Prime Minister Narendra Modi will release these cheetahs into the Kuno National Park in Madhya Pradesh on his birthday on September 17 as part of a re-introduction effort.

A specially customised B747 jumbo jet has arrived in the Namibian capital of Windhoek to bring eight cheetahs to India's Kuno National Park in Madhya Pradesh where they will be re-introduced after the wild cats faced extinction in the 1950s.
"A special bird touches down in the Land of the Brave to carry goodwill ambassadors to the Land of the Tiger," the High Commission of India in Windhoek tweeted on Wednesday.
Eight cheetahs, five females and three males, will be brought to Jaipur in Rajasthan on September 17 in the cargo aircraft as part of an inter-continental translocation project.
They will then be flown to their new home -- Kuno National Park in the Sheopur district of Madhya Pradesh -- in helicopters.
Prime Minister Narendra Modi will release these cheetahs into the Kuno National Park in Madhya Pradesh on his birthday on September 17.
The aircraft bringing the cheetahs to India has been modified to allow cages to be secured in the main cabin but will still allow vets to have full access to the cats during the flight.
It has been painted with the image of a tiger. The aircraft is an ultra-long range jet capable of flying for up to 16 hours and so can fly directly from Namibia to India without a stop to refuel, an important consideration for the well-being of the cheetahs.

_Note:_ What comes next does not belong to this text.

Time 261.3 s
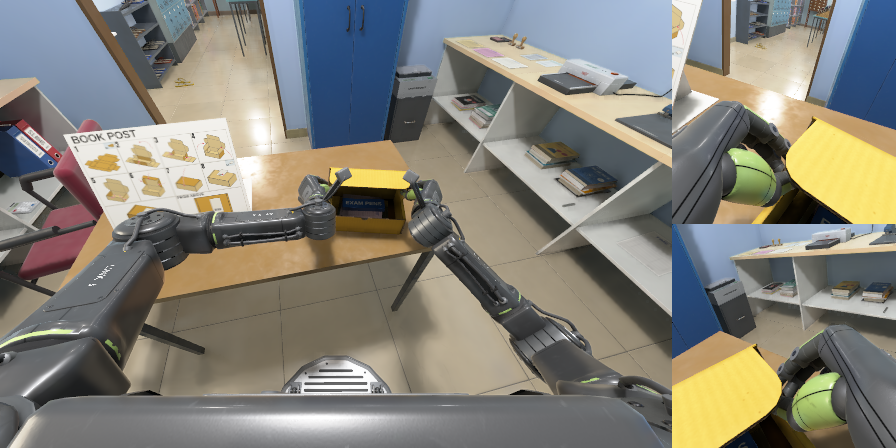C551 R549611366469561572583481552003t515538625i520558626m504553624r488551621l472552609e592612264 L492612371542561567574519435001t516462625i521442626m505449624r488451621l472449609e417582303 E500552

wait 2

The cheetahs will have to spend their entire air transit period empty stomach, a senior Indian forest department official said on Tuesday. Such a precaution is needed as a long journey may create nausea-like feelings in animals leading to other complications.
The large carnivore got completely wiped out from India due to their use for coursing, sport hunting, overhunting and habitat loss. The government declared the cheetah extinct in the country in 1952.
The last spotted feline died in 1948 in the Sal forests of Chhattisgarh's Koriya district. Starting in the 1970s, the efforts of the Indian government to re-establish the species in its historical ranges in the country led to the signing of a pact with Namibia, which donated the first eight individuals to launch the Cheetah reintroduction programme on July 20 this year.
The Cheetahs in India
The first cheetah in the world to be bred in captivity was in India during the rule of the Mughal emperor Jahangir in 16th Century. His father, Akbar, recorded there were 10,000 cheetahs during his time, including 1,000 of them in his court.
The animals were imported for sport in the 20th Century. Research showed that there were at least 230 cheetahs in the wild between 1799 and 1968. It is the only large mammal to become extinct since Independence.
Hunting, diminishing habitat and non-availability of enough prey - black buck, gazelle and hare - led to the extinction of the cat in India. During the British rule, cheetahs were eliminated through bounty hunting because the cats were entering villages and killing livestock.
India has been making efforts to reintroduce the animal since the 1950s. An effort in the 1970s - from Iran which had around 300 cheetahs at that time - flopped after the Shah of Iran was deposed and the negotiations stopped.
Reintroduction of animals is always fraught with risks. But they are not rare: in 2017, four cheetahs were reintroduced in Malawi, where the cat became extinct in the late 1980s. Their numbers have now risen to 24.
There are some 7,000 cheetahs worldwide
These habitats, according to Dr K Ullas Karanth, one of India's top conservation experts, must be "people free, dog free and leopard or tiger free" with enough wild prey for the cat. He says most of India's former cheetah habitats are shrinking because of pressure on land.
"The purpose of a reintroduction has to be to grow a viable population with dozens of cheetahs breeding in the wild. Just dumping some animals in the park will not help. This is a doomed project," he says.
But wildlife experts like Dr Jhala remain upbeat about the return of the "flagship species" of India's grasslands. "For any reintroduction, you need at least 20 animals," he says. "We are looking at importing 40 cheetahs over the next five years."